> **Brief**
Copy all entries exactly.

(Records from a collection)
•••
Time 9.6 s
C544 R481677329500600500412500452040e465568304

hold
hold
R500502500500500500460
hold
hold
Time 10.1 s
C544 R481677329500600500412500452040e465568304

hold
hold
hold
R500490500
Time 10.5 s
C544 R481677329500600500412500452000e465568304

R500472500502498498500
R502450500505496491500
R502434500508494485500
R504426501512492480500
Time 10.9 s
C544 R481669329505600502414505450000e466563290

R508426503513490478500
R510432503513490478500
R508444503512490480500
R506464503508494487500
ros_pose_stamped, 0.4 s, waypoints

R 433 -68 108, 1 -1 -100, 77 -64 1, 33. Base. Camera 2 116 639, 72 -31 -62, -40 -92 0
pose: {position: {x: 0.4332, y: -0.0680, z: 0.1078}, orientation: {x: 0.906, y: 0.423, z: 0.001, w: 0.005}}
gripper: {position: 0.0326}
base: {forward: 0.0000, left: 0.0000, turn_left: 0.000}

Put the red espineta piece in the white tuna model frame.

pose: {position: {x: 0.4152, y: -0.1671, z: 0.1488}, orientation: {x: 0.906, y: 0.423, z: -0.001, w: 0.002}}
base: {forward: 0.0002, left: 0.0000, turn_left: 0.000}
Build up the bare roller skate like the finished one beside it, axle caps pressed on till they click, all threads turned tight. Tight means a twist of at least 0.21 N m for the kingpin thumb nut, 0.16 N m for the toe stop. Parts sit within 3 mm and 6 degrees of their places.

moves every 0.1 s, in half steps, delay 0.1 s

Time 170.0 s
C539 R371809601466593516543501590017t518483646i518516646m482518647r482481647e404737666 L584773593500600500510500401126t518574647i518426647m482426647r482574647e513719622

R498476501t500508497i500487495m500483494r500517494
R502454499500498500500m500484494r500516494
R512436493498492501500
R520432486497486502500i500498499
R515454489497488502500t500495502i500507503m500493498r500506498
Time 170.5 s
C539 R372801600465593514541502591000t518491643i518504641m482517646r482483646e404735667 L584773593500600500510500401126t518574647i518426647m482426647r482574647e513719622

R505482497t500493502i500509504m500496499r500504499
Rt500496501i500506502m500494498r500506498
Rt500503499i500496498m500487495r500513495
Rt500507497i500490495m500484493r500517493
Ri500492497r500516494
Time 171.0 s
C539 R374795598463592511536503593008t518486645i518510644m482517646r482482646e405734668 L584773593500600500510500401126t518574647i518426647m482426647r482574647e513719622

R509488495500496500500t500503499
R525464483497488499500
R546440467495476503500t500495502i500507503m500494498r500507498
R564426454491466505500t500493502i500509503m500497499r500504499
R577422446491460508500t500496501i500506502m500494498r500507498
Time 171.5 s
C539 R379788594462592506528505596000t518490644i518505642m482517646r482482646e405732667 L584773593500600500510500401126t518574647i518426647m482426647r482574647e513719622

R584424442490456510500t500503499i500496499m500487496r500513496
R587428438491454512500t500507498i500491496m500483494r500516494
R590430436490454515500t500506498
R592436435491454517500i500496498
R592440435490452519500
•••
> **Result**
Time 9.6 s
C544 R481677329500600500412500452040e465568304

hold
hold
R500502500500500500460
hold
hold
Time 10.1 s
C544 R481677329500600500412500452040e465568304

hold
hold
hold
R500490500
Time 10.5 s
C544 R481677329500600500412500452000e465568304

R500472500502498498500
R502450500505496491500
R502434500508494485500
R504426501512492480500
Time 10.9 s
C544 R481669329505600502414505450000e466563290

R508426503513490478500
R510432503513490478500
R508444503512490480500
R506464503508494487500
ros_pose_stamped, 0.4 s, waypoints

R 433 -68 108, 1 -1 -100, 77 -64 1, 33. Base. Camera 2 116 639, 72 -31 -62, -40 -92 0
pose: {position: {x: 0.4332, y: -0.0680, z: 0.1078}, orientation: {x: 0.906, y: 0.423, z: 0.001, w: 0.005}}
gripper: {position: 0.0326}
base: {forward: 0.0000, left: 0.0000, turn_left: 0.000}

Put the red espineta piece in the white tuna model frame.

pose: {position: {x: 0.4152, y: -0.1671, z: 0.1488}, orientation: {x: 0.906, y: 0.423, z: -0.001, w: 0.002}}
base: {forward: 0.0002, left: 0.0000, turn_left: 0.000}
Build up the bare roller skate like the finished one beside it, axle caps pressed on till they click, all threads turned tight. Tight means a twist of at least 0.21 N m for the kingpin thumb nut, 0.16 N m for the toe stop. Parts sit within 3 mm and 6 degrees of their places.

moves every 0.1 s, in half steps, delay 0.1 s

Time 170.0 s
C539 R371809601466593516543501590017t518483646i518516646m482518647r482481647e404737666 L584773593500600500510500401126t518574647i518426647m482426647r482574647e513719622

R498476501t500508497i500487495m500483494r500517494
R502454499500498500500m500484494r500516494
R512436493498492501500
R520432486497486502500i500498499
R515454489497488502500t500495502i500507503m500493498r500506498
Time 170.5 s
C539 R372801600465593514541502591000t518491643i518504641m482517646r482483646e404735667 L584773593500600500510500401126t518574647i518426647m482426647r482574647e513719622

R505482497t500493502i500509504m500496499r500504499
Rt500496501i500506502m500494498r500506498
Rt500503499i500496498m500487495r500513495
Rt500507497i500490495m500484493r500517493
Ri500492497r500516494
Time 171.0 s
C539 R374795598463592511536503593008t518486645i518510644m482517646r482482646e405734668 L584773593500600500510500401126t518574647i518426647m482426647r482574647e513719622

R509488495500496500500t500503499
R525464483497488499500
R546440467495476503500t500495502i500507503m500494498r500507498
R564426454491466505500t500493502i500509503m500497499r500504499
R577422446491460508500t500496501i500506502m500494498r500507498
Time 171.5 s
C539 R379788594462592506528505596000t518490644i518505642m482517646r482482646e405732667 L584773593500600500510500401126t518574647i518426647m482426647r482574647e513719622

R584424442490456510500t500503499i500496499m500487496r500513496
R587428438491454512500t500507498i500491496m500483494r500516494
R590430436490454515500t500506498
R592436435491454517500i500496498
R592440435490452519500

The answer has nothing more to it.